Navigate to http://<ESP_IP>/ from any browser on the same network.
cd frontend
npm install
npm run build # produces index.min.htmlCopy the minified output into the handleRoot() raw string in the .ino file.
├── README.md
├── sketch.png # Wiring diagram image
├── sketch.fzz # Fritzing source (editable)
├── fritzing_parts/ # Custom Fritzing components
│ ├── 2-Channel 5v Relay Shield-fixed.fzpz
│ └── NodeMCUV1.0.fzpz
├── ikea_rodulf_automation/
│ └── ikea_rodulf_automation.ino # Arduino sketch (ESP8266)
└── frontend/
├── index.html # Readable web UI source
├── index.min.html # Minified build (embedded in .ino)
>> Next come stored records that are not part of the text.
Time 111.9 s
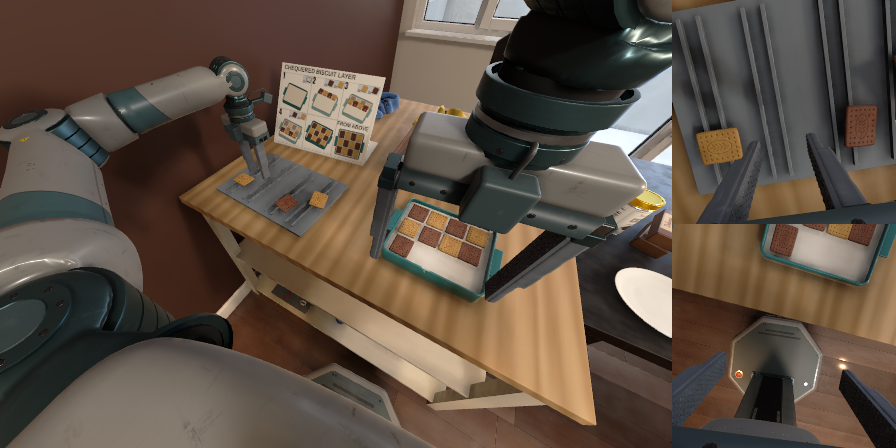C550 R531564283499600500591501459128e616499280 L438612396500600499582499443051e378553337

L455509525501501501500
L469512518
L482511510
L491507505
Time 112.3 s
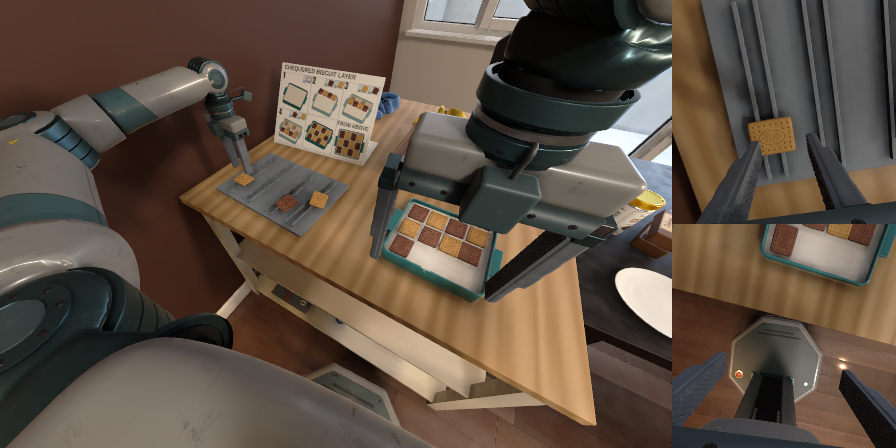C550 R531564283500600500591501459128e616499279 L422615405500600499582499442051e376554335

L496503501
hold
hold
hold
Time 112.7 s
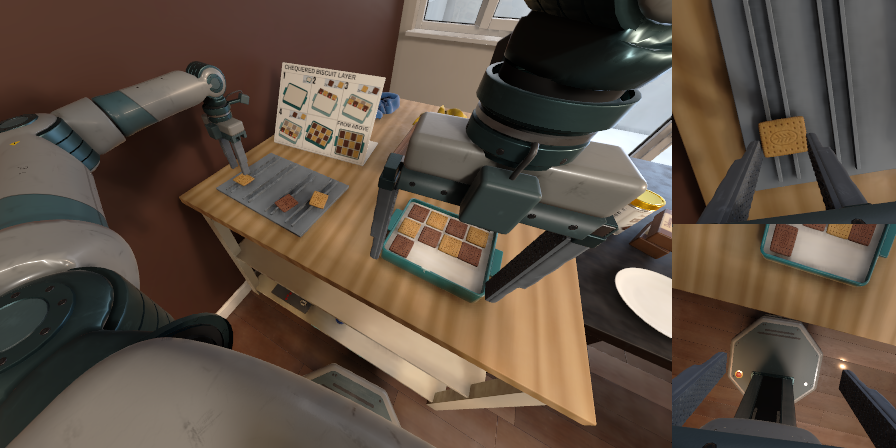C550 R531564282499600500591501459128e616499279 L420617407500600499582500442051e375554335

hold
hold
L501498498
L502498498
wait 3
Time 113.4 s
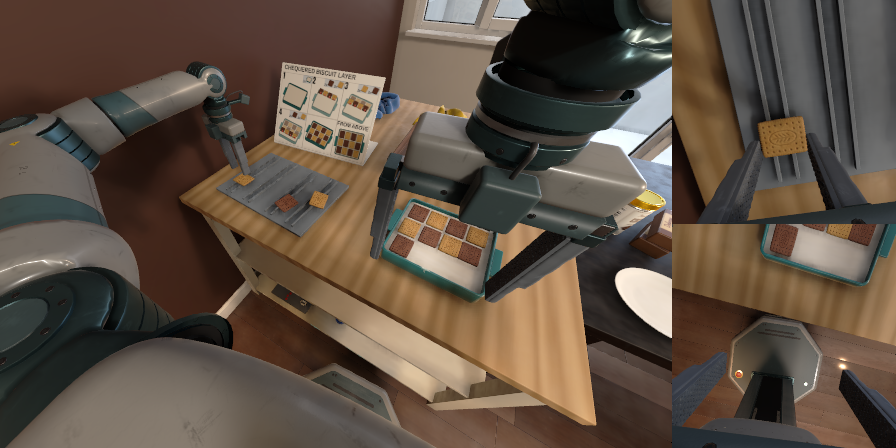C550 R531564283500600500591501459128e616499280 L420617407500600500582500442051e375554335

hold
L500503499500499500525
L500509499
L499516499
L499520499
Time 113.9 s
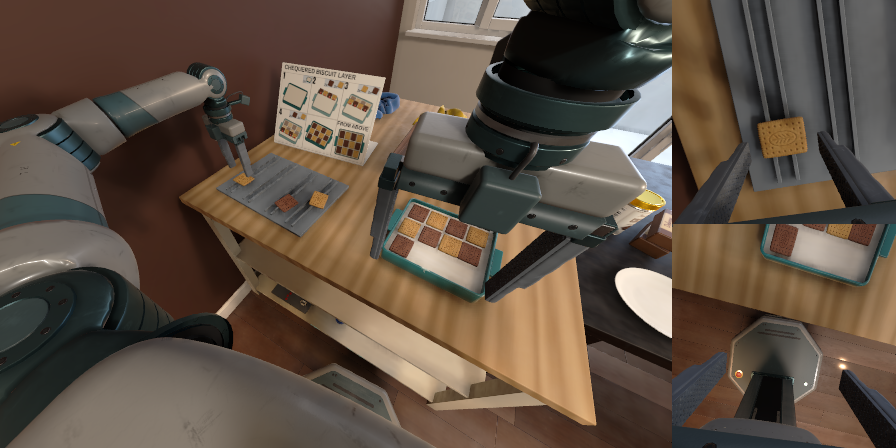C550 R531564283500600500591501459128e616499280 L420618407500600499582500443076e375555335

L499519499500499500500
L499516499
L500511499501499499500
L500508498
├── package.json # npm build script
└── package-lock.json
Single HTML page with embedded CSS/JS. No frameworks or external dependencies at runtime.
- Desk Position: current state badge (Standing/Seated/Offline), buttons for up, down, and emergency stop.
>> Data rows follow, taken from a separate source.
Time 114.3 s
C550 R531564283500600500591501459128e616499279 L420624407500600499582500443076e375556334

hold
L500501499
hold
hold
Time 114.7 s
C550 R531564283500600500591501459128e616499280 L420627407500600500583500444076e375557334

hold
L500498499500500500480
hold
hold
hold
- Auto Mode: enable/disable toggle and interval setting (minutes).
- Motor Timings: configure up/down relay duration (ms) and save to flash.
- Auto-refresh: polls
/statusevery 3 seconds.
All endpoints use GET for simplicity.
| Endpoint | Parameters | Description |
|---|---|---|
/ |
Control panel (HTML) | |
/status |
JSON with current state | |
/standing |
Move desk up | |
/seated |
Move desk down | |
/stop |
Emergency stop | |
/auto |
enable=1|0, interval=<min> |
Configure auto-rotate |
/config/set |
up=<ms>, down=<ms> |
Set motor durations |
Example /status response:
{
"heightState": "standing",
"autoMode": true,
"intervalMinutes": 30,
"timeUpMs": 9000,
"timeDownMs": 9000,
"isMoving": false
}- No position sensor: the system tracks direction only, not actual height. Using the physical buttons will desync the reported state.
- Timing calibration required: you must measure your desk's actual travel time and enter it manually.
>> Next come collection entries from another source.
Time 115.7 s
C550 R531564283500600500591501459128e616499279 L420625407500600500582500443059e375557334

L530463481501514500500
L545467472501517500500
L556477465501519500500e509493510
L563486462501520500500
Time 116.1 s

- DHCP only: the IP may change if your router reassigns it.
- No authentication or HTTPS: anyone on the same network can control the desk.
- mDNS: reach the desk at
http://rodulf.local/viaESP8266mDNS. - OTA updates: flash new firmware over WiFi with
ArduinoOTA. - Height sensor: add HC-SR04 or VL53L0X for real position feedback.
- Authentication: basic HTTP auth or API key.
- MQTT / Home Assistant: publish state and accept commands over MQTT.
- Button state detection: read physical button signals on ESP8266 inputs to keep state in sync.
- WebSocket updates: replace polling with push for instant UI refresh.